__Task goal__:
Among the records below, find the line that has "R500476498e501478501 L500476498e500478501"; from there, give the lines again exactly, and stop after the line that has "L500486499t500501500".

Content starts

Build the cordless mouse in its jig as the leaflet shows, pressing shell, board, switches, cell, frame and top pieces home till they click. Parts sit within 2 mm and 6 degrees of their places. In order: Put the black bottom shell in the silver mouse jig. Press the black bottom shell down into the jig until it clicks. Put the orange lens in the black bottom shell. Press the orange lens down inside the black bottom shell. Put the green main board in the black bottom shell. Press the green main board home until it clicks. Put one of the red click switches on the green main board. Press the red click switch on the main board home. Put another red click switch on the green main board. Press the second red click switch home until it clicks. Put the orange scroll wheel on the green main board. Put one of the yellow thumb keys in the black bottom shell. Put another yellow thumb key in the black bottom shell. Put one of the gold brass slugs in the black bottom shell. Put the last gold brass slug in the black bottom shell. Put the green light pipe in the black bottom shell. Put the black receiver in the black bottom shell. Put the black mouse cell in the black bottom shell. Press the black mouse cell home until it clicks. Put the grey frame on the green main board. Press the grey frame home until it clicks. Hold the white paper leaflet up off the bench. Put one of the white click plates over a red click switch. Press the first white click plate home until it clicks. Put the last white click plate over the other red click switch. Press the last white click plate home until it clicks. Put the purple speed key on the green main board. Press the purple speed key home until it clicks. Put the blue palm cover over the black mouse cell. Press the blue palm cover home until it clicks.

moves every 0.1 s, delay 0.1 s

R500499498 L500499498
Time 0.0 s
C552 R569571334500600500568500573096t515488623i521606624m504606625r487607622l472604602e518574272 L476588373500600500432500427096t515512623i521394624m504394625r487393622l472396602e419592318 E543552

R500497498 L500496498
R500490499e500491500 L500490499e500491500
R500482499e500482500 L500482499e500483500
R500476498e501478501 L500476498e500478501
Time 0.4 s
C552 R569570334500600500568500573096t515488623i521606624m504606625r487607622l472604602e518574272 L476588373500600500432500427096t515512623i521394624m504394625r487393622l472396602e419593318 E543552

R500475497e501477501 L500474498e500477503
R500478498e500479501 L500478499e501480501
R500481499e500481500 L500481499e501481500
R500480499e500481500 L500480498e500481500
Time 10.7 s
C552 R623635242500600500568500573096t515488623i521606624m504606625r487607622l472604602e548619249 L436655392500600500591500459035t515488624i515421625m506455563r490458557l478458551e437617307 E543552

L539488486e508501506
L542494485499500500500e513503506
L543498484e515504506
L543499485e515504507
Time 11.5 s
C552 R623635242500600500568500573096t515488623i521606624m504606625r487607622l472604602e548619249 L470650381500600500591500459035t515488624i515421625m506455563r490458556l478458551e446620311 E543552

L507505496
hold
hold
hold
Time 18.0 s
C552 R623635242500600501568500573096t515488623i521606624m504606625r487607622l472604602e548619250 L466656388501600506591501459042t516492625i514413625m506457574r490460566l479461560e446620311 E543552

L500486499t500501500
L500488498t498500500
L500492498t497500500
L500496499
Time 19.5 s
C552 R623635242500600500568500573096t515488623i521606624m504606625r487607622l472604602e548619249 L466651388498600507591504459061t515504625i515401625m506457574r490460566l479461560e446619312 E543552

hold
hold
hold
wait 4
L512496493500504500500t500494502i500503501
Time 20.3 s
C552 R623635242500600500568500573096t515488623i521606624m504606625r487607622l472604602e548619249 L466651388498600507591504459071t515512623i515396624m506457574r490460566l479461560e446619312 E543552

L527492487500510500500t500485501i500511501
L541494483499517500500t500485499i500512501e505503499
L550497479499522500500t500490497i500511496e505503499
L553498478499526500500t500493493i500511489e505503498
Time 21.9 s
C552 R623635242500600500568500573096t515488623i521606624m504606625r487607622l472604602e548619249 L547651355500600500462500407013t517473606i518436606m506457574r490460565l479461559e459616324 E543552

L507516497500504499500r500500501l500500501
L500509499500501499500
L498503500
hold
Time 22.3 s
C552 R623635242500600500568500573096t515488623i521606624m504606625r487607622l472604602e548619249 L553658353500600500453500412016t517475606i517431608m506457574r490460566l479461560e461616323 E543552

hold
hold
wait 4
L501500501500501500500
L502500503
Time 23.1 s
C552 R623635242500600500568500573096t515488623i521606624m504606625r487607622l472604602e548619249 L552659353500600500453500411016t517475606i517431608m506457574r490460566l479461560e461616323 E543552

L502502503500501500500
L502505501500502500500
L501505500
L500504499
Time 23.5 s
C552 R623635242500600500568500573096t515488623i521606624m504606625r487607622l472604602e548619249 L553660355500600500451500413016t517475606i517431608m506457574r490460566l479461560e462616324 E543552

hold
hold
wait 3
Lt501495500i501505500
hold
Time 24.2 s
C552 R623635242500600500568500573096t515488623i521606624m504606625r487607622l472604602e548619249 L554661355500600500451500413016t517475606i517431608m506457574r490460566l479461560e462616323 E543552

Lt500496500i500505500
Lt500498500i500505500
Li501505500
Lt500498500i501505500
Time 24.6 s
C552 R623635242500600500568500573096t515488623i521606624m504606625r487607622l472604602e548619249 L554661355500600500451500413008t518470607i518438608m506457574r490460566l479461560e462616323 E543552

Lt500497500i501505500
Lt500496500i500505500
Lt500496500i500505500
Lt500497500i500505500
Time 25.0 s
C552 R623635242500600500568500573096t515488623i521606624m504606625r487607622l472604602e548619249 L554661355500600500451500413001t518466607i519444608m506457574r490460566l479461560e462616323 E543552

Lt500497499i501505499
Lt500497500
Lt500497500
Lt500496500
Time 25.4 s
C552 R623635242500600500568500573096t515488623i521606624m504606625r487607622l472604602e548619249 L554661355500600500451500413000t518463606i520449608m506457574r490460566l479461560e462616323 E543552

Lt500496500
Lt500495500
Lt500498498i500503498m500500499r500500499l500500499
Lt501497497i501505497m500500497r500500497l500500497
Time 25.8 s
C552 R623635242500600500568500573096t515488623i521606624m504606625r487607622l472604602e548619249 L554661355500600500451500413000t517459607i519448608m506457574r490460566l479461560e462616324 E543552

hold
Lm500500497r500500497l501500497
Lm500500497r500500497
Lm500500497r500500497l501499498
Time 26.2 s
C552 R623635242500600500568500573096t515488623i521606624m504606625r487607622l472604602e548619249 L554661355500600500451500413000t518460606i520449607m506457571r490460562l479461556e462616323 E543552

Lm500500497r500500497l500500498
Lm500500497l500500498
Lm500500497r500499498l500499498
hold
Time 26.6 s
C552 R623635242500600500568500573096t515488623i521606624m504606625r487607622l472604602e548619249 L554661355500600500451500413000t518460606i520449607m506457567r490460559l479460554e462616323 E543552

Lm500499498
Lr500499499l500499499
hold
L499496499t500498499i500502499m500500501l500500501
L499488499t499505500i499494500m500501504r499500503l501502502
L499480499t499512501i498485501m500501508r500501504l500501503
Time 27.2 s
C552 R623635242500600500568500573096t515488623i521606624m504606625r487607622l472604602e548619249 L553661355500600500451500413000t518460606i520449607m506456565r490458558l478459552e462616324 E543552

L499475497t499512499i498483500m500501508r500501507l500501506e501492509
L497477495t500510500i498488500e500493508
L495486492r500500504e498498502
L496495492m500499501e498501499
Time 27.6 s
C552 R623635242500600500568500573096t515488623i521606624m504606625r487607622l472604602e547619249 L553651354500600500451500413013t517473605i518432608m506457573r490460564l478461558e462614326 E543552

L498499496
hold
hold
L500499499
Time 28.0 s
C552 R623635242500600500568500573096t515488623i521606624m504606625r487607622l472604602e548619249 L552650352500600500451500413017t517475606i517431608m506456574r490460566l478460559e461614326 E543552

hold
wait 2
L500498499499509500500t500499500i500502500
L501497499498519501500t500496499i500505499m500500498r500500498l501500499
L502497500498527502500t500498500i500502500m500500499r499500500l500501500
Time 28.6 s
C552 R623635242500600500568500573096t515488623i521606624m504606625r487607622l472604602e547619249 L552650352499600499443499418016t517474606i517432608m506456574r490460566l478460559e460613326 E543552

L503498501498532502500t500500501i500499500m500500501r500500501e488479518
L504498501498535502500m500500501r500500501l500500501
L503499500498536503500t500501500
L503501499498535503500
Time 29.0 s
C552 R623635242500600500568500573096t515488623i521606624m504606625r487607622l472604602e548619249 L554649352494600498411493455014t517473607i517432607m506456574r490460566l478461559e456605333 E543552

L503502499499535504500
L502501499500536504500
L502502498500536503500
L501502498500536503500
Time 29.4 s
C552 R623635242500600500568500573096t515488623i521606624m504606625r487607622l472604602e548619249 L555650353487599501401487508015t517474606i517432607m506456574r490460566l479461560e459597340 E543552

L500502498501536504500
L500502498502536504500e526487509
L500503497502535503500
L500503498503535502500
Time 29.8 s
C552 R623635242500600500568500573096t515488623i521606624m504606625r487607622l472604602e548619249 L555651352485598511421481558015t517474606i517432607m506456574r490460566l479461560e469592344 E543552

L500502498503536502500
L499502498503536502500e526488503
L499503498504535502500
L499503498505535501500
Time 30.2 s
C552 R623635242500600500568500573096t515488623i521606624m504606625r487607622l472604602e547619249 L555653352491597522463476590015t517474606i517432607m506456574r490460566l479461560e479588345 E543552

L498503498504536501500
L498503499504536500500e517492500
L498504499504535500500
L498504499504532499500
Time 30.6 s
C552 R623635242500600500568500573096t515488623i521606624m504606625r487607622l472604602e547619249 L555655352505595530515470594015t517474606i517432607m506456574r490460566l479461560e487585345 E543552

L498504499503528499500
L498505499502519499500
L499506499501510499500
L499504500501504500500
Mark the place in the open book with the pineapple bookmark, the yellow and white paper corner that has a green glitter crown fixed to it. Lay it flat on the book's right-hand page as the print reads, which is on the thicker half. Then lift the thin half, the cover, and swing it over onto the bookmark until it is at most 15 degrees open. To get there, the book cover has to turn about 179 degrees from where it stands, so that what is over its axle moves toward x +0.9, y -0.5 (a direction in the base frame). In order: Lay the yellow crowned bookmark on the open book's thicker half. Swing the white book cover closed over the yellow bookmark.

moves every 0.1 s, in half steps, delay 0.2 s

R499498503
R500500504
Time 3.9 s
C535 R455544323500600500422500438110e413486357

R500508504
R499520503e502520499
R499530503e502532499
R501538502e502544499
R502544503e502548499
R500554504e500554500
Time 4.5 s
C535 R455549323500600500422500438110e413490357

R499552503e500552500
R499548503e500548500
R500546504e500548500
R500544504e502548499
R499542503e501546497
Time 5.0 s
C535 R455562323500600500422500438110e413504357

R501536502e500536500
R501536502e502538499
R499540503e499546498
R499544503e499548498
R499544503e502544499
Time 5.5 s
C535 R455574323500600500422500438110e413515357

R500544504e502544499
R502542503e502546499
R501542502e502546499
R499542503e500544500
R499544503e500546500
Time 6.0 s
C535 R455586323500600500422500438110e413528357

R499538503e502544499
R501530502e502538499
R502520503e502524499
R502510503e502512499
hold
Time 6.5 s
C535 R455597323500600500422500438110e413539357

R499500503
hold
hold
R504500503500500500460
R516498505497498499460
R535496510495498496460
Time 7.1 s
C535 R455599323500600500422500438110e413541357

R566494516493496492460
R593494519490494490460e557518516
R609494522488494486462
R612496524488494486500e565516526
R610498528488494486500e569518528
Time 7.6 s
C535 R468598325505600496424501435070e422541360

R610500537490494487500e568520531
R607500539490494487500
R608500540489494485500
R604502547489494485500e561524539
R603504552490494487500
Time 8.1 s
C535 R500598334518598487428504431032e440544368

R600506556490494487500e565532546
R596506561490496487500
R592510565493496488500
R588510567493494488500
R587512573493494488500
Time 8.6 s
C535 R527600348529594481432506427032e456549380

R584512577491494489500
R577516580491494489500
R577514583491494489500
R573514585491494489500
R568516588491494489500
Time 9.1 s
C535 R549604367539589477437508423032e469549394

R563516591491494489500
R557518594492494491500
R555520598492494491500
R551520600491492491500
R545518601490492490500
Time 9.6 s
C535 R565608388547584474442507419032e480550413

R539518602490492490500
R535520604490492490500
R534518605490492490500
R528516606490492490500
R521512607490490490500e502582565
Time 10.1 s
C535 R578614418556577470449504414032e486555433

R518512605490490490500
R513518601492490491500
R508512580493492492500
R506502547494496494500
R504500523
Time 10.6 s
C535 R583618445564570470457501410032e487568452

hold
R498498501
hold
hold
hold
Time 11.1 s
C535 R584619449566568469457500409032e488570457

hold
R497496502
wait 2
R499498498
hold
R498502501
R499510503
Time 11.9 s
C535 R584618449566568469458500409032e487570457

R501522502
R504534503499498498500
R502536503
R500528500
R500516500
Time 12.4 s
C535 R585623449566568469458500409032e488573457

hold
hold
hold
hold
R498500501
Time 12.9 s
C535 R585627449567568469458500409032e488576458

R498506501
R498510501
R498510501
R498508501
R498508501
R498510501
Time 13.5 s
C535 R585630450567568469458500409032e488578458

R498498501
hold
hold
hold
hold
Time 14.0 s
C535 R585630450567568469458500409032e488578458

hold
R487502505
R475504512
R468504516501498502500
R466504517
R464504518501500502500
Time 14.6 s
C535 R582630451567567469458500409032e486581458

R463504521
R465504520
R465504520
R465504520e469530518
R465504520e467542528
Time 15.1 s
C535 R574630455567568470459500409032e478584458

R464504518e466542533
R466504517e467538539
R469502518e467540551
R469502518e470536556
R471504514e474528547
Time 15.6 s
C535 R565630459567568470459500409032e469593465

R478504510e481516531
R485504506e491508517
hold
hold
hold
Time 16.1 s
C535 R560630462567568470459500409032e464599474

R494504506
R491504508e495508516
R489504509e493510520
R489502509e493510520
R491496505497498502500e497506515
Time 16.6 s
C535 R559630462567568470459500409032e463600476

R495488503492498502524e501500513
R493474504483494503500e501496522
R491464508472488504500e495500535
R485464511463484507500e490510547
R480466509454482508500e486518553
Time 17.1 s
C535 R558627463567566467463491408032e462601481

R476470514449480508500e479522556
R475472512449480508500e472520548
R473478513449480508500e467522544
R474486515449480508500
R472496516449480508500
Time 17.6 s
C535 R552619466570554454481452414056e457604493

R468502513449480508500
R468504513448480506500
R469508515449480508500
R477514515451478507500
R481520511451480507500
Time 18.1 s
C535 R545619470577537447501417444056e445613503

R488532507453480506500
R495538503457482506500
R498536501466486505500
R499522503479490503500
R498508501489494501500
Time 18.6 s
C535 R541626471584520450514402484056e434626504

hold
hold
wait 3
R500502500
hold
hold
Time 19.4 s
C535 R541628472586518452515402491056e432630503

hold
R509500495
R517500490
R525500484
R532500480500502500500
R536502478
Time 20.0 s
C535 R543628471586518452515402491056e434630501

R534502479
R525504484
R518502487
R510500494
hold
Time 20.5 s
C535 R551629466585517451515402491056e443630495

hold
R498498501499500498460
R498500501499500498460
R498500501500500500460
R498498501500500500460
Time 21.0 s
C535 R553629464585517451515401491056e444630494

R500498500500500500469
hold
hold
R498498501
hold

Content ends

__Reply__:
R500476498e501478501 L500476498e500478501
Time 0.4 s
C552 R569570334500600500568500573096t515488623i521606624m504606625r487607622l472604602e518574272 L476588373500600500432500427096t515512623i521394624m504394625r487393622l472396602e419593318 E543552

R500475497e501477501 L500474498e500477503
R500478498e500479501 L500478499e501480501
R500481499e500481500 L500481499e501481500
R500480499e500481500 L500480498e500481500
Time 10.7 s
C552 R623635242500600500568500573096t515488623i521606624m504606625r487607622l472604602e548619249 L436655392500600500591500459035t515488624i515421625m506455563r490458557l478458551e437617307 E543552

L539488486e508501506
L542494485499500500500e513503506
L543498484e515504506
L543499485e515504507
Time 11.5 s
C552 R623635242500600500568500573096t515488623i521606624m504606625r487607622l472604602e548619249 L470650381500600500591500459035t515488624i515421625m506455563r490458556l478458551e446620311 E543552

L507505496
hold
hold
hold
Time 18.0 s
C552 R623635242500600501568500573096t515488623i521606624m504606625r487607622l472604602e548619250 L466656388501600506591501459042t516492625i514413625m506457574r490460566l479461560e446620311 E543552

L500486499t500501500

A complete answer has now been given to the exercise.